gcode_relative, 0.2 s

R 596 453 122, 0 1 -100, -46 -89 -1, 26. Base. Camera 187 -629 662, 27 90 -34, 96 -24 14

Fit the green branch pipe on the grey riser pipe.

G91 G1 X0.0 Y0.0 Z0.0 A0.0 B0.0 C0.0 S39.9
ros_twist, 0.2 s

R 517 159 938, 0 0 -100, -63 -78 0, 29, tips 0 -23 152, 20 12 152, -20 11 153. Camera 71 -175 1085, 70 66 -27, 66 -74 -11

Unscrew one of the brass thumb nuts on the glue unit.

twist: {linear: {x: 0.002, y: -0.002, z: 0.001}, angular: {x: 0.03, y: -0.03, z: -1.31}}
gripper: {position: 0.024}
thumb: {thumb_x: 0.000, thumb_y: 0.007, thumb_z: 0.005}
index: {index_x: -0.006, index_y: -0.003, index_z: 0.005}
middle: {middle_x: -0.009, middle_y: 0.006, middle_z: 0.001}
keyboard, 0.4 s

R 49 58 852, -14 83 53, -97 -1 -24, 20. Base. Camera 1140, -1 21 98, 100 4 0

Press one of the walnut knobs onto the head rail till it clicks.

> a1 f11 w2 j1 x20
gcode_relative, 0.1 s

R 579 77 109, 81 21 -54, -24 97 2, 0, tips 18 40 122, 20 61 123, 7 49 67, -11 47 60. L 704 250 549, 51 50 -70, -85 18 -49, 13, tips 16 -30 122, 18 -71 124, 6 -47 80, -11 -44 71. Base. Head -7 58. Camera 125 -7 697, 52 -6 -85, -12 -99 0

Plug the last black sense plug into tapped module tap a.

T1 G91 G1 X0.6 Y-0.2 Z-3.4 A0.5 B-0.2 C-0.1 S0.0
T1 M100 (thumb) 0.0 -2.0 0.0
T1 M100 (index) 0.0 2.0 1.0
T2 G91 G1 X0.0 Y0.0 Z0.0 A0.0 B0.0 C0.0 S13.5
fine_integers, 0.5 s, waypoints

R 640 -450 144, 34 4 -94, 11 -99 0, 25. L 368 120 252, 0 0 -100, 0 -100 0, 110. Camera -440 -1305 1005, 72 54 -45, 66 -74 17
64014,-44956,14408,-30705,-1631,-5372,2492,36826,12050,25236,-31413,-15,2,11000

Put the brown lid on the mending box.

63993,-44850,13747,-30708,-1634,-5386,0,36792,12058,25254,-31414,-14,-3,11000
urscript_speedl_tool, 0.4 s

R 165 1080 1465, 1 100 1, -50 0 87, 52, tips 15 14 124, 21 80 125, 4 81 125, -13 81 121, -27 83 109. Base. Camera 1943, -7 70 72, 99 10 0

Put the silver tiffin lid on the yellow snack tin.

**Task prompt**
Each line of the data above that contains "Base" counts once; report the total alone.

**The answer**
4